在東京奧運過後，尤其是在羽球項目因為受到台灣羽球選手戴資穎、周天成等人的優異表現帶動下，讓許多人想投入此項運動，興起一波台灣羽球的熱潮。為了協助觀眾在觀看羽球比賽時更了解羽球的球路資訊，提升觀賞體驗，此外提供專業選手統計分析對手的球路，可幫助球員更好地應對對手的戰術提高技術水平與比賽成績。
本研究提出一個基於深度學習網路的羽球球路辨識方法，透過蒐集實際羽球比賽影片資料集，並進行人工的球路判讀與標記，接著使用人體姿態估計網路提取出目標人物在影片中每幀畫面的人體骨架特徵點座標，透過連續幀畫面間之特徵點座標差當作特徵向量來訓練卷積神經網路，在取得模型的訓練權重後就可以將羽球影片輸入後了解比賽中球員所打的球路並記錄之，有效節省人工判讀紀錄的時間與人力。另外因為人體骨架在不同的人體上具有相似的形狀和位置，模型在加入不同球員的資料後仍然維持水準之上的泛化能力，因此對於不同的未知目標人物皆可進行準確的球路辨識。
本研究是蒐集採用在Youtube上世界羽球聯盟官方頻道裡的比賽直播影片作為訓練資料，先以人工判讀的方式取得目標人物每個球路31幀畫面的影片，進一步採用OpenPose來提取每幀畫面內目標人物的人體關鍵點座標，在資料前製過程中為了克服人體骨架可能產生的錯置，本研究自行設計一線性插補演算法來修正錯置骨架，使得每個時間點的人體骨架座標均可準確提取。修正後得到的每幀畫面內人體骨架座標，再計算連續幀畫面間之特徵點座標差，最後把得到的特徵點座標差當作經判讀的羽球球路的特徵向量資料集並以卷積神經網路的球路辨識模型訓練之。本研究的深度學習網路是根據VGG16的網路架構並進行了修改，經過修改訓練後的模型最終在驗證資料集的辨識率達到94.7%，而在測試集的辨識率也達到92.8%，接著針對系統評估再另外蒐集的測試影片資料集中準確率也達到90%，這些結果證明了此模型在實際應用的可行性，有助於實現現場比賽時羽球球路的即時準確辨識。

Following the success of Taiwanese badminton players, such as Tai Tzu-Ying and Chou Tien-Chen, in the Tokyo Olympics in 2021, the popularity of badminton has surged in Taiwan. In the Sports Administration's survey of sports participation in Taiwan in 2022, badminton ranked first among ball sports. To facilitate beginners and spectators in understanding badminton strokes, accelerate their learning curve, and provide professional players with statistical analysis of opponents and their own strokes, we propose a deep learning-based method for recognizing badminton strokes.

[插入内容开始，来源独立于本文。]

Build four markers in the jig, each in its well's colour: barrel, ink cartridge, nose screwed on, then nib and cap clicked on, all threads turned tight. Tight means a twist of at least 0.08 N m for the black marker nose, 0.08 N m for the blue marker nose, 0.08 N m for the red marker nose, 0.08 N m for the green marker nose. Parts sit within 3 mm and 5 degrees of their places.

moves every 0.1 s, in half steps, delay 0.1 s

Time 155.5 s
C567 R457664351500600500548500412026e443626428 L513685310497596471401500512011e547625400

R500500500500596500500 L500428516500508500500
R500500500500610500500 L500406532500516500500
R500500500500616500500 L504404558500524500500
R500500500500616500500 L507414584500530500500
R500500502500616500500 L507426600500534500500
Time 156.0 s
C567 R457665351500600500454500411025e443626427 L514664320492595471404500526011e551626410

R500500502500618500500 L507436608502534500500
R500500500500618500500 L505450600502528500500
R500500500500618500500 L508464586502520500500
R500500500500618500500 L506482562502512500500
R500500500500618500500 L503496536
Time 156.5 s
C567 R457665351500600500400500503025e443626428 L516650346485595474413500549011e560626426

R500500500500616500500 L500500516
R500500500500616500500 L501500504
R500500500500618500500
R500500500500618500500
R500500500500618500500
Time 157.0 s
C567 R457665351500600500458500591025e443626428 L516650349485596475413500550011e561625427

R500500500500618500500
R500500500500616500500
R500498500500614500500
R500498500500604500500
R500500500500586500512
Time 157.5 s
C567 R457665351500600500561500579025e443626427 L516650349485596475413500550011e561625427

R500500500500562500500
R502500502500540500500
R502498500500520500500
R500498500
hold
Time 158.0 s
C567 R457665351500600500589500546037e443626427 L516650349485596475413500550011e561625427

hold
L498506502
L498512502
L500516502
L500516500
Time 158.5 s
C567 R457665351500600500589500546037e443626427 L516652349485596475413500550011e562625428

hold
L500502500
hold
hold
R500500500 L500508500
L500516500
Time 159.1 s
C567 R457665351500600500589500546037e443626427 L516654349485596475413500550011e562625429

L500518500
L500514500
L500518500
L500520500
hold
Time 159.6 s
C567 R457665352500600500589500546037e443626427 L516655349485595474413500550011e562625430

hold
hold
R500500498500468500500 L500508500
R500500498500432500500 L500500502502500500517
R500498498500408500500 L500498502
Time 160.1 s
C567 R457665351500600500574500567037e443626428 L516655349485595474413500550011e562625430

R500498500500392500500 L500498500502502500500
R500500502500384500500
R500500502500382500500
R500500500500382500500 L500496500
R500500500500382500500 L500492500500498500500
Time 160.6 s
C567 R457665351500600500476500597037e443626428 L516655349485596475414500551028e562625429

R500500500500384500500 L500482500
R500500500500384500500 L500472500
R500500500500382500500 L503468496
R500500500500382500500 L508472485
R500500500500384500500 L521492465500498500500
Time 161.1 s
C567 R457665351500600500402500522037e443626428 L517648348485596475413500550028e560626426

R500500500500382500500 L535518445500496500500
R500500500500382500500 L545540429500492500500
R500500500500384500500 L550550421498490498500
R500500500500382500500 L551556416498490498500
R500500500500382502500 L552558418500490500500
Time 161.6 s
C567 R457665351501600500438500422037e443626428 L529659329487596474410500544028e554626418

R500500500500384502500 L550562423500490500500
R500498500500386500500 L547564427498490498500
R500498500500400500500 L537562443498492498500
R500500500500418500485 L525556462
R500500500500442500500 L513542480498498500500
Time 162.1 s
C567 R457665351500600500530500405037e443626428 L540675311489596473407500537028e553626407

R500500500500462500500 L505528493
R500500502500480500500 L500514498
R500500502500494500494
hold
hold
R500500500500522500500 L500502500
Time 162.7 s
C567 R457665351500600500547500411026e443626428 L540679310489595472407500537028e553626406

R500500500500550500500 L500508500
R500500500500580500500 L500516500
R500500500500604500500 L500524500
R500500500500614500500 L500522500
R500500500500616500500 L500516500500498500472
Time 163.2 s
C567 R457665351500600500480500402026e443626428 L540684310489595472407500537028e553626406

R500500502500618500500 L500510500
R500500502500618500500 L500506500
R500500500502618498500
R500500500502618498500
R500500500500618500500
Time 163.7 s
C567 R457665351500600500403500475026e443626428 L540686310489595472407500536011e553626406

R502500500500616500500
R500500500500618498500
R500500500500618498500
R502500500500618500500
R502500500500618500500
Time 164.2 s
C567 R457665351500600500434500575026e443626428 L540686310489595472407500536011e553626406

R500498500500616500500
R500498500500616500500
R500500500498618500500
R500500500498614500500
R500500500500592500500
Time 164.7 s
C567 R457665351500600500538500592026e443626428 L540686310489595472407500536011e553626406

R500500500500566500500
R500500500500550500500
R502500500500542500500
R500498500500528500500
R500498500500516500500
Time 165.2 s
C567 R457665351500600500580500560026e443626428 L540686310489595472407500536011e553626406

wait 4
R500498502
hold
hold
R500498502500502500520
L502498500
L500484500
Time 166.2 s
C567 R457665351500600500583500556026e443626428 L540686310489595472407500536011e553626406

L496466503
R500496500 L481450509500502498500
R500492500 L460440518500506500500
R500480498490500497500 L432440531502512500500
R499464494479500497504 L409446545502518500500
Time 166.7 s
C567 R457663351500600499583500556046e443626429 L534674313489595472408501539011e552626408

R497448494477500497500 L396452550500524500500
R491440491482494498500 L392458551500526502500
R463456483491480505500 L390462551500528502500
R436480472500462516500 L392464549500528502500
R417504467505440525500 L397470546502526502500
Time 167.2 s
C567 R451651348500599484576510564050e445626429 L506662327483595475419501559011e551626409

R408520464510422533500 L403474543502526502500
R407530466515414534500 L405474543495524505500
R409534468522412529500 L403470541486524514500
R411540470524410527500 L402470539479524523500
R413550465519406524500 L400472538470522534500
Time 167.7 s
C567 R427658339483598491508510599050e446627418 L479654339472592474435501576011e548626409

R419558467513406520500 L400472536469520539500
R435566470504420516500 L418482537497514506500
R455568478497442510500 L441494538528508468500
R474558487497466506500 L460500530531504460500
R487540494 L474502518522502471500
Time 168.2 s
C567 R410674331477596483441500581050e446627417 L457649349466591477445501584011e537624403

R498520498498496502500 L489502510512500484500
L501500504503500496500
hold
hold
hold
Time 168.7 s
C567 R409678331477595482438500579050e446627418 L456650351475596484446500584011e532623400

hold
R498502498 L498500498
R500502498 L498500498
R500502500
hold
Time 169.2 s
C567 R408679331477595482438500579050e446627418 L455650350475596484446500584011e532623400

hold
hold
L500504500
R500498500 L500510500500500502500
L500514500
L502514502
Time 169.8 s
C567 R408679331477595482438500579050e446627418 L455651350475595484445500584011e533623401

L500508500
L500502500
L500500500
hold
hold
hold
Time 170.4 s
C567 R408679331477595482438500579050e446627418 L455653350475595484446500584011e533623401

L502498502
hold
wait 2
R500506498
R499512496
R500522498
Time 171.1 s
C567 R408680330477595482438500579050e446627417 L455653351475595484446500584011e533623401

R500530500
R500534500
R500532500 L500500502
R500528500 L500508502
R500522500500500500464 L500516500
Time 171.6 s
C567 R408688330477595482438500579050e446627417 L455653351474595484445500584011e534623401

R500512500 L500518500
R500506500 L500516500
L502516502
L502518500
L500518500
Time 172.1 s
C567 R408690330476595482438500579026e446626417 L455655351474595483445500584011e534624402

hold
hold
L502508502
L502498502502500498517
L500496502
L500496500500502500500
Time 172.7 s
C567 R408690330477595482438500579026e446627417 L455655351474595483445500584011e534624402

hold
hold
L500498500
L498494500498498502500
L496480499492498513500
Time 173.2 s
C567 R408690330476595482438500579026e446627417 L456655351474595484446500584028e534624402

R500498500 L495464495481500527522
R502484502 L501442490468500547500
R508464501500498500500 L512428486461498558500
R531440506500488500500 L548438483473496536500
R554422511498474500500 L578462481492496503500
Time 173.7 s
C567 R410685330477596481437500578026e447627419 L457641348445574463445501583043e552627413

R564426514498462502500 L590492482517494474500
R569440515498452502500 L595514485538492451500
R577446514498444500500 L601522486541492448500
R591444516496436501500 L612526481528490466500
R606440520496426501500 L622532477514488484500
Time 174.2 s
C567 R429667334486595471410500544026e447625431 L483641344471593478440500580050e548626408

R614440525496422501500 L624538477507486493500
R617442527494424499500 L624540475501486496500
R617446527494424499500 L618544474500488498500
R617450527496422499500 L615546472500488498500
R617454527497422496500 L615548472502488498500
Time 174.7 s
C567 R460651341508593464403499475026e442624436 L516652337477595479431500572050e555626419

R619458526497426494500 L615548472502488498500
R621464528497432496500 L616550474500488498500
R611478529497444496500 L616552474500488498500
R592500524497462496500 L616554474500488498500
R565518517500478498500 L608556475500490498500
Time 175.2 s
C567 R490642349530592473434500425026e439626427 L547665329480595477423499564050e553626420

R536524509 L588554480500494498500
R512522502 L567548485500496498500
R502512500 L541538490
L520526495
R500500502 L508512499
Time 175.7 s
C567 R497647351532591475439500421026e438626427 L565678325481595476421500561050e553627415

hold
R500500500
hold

Our approach utilizes a dataset of real badminton match videos, where manual annotation was performed to label the strokse. Human body pose estimation networks are employed to extract the coordinates of skeletal keypoints from each frame of the videos. We then utilize the coordinate differences between consecutive frames as feature vectors to train a convolutional neural network (CNN) model. Once the model is trained, it can recognize and record the strokes played by players in badminton videos, significantly reducing the time and manpower required for manual annotation. Moreover, due to the similar shapes and positions of human skeletons across different individuals, the model maintains a high level of generalization even after incorporating data from various players, enabling accurate strokes recognition for unknown target individuals.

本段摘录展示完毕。